|
|
|
|
|
The Centre for Health Innovation and Partnership (CHIP)through its Global Health Program works on projects within the Asia-Pacific region to build and support partnerships of public, private and civic entities to implement low-cost, high impact ways to improve the food quality and dramatically improve health, educational achievement, productivity and national wealth, and to reduce the burden of non-communicable disease and disability.
This is achieved by:
- national scale enrichment, with iron, folic acid and other nutrients of wheat flour produced or imported into countries in Asia and the Pacific.
- vitamin and mineral enrichment of salt (with iodine), rice (with iron, zinc and B vitamins) and cooking oils (with vitamin A) in 22 Pacific Island Countries (PICs)
- Work with Pacific Island country food regulators to dialogue with the food industry on ways to reduce salt, harmful fats and calories in foods produced and imported in the Pacific.
CHIP works to develop and use public-private partnerships wo change the food supply to address the millennium development goals by reducing vitamin and miner deficiencies of iron, iodine, vitamin A, folic acid and zinc which all contribute to the high burden of disease and disability in China, Vietnam, Sri Lank, Thailand, Indonesia, the Phillipines and th 22 Pacific Island countries.

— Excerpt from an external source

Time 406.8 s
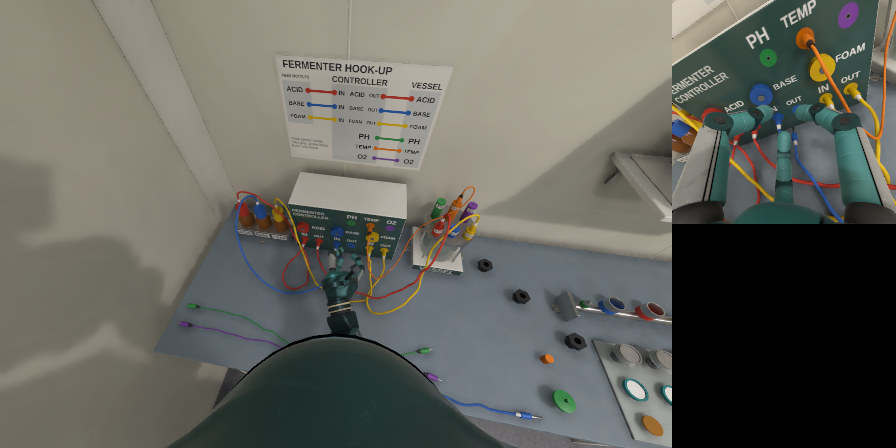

CHIP and the Global Health Institute (GHI), Sydney West Area Health Service, which is a unit of NSW Health coordinates these projects in collaboration with UN Children's Fund (UNICEF), East Asia and the Pacific Regional Office and the World Health Organisdation (WHO) Regional Office for the Western Pacific. The wheat flour fortification component of the project is coordinated through the Flour Fortification Initiative.